BOPP can have additives such as slip agents added. These are contained within the bulk and migrate to the surface to reduce the coefficient of friction by reducing the surface energy. These low molecular weight slip agents can be removed by treating the surface such as by corona.  This has only a temporary beneficial effect as more of the slip agent will migrate out of the bulk to the surface given time. The exact time is also affected by temperature with higher temperatures reducing the time for the slip agents to migrate to the surface.   The slip agent is indiscriminate and will migrate to all surfaces.  Once a surface has been metallized this can prevent the slip agent migrating to the metal surface. However this does not mean that the slip agent will not appear on the metal surface.  Once the web has been metallized and re-wound the metal surface will be in contact with the reverse surface which may have some slip agent present. The metal surface will be in direct contact with the slip agent and the high surface energy of the metal will make it energetically advantageous for the slip agent to stay on the metal surface.  Thus the metal surface will age as more slip agent migrates out of the bulk to the reverse surface and is transferred across to the front surface in the wound roll. 

The metal surface will also be changing with time as the aluminium oxidises. The initial oxidation will be immediate but the oxidation process does not stop but will continue albeit at an ever slowing rate.  Once a nanometer or so of oxide is reached the surface energy will plateau out and will not change any further except by the contamination route as described above.

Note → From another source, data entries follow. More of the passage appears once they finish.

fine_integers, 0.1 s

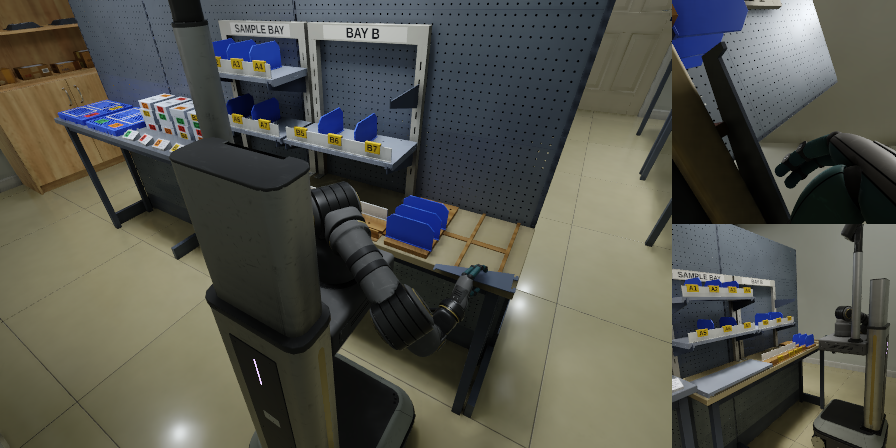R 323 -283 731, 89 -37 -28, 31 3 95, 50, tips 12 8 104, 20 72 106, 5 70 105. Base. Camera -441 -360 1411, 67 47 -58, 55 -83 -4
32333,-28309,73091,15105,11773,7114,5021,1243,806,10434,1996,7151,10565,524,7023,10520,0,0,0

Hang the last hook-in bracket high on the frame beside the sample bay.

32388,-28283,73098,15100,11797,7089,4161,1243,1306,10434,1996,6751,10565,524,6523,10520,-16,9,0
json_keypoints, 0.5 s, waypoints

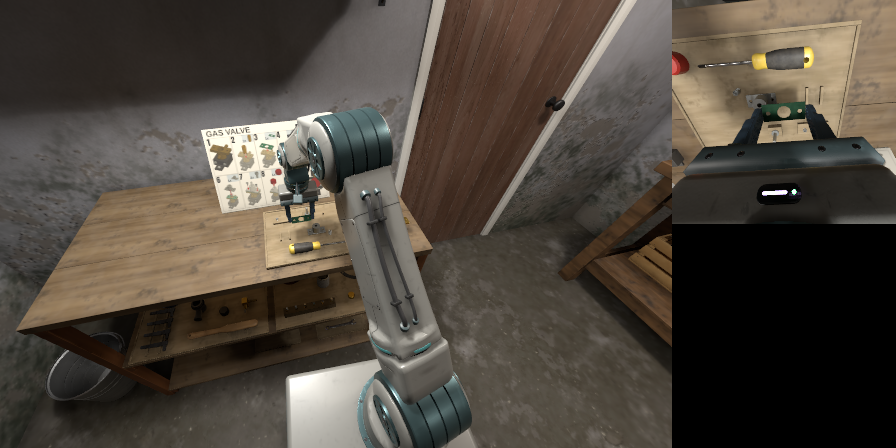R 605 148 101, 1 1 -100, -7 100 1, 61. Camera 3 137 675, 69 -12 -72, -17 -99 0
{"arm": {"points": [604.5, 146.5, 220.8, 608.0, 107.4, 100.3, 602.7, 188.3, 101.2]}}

The net result of all this is that there can be problems of adhesion that can relate back to the time between the corona treatment and metallization and the printed coatings.  Generally adhesion will be higher if the printing is carried out with the minimal time between the surface treatment and metallization and the printing.  Similarly the metal adhesion can be affected by the time between corona treatment and metal deposition. Frequently the metallizers will also use an in-vacuum plasma treatment to make sure the surface is freshly cleaned prior to metal deposition.

The choice of which side to print onto can be affected by the time lag between corona and metallization and printing.  If the time is short then it is less likely to matter and the choice can be made purely of aesthetic and functional grounds. If the time lag is great it may be that only one side will work without delamination because of the self contamination process.

Although this may not answer your question directly I hope it gives you an insight into the processes that are happening and it will allow you to make an informed choice.

This topic has also caused several questions to be asked about surface energy, decay of surface energy and the mechanisms involved; such as……

What is the normal surface tension of metallised film after the metallising process? What would be the ideal surface tension of the metal side of VMCPP if we are to laminate by a solvent free process?

I wonder if there is an effect on the dyne level of standard PET when metallized? A none treated standard PET has a dyne level of 40 to 42, is it possible that this level gets down to 32 when metallized (metallized side of course)?    If so, how this loss of treatment occurs (mechanism)?

We being a converter was wondering whether there is a decay curve for surface energy for BOPP, CPP, films and their metallised counterparts?

ANSWER

Most film manufacturers will give a surface energy if asked.

Generally it PET is 41-44 & PP is 29-31 before any treatment.

The reason why PP (OPP or CPP) tends to deteriorate faster is that PP films often have more additives included and these migrate to the surface and reduce the surface energy.   PET films not only include fewer additives but also any surface treatment is retained much longer.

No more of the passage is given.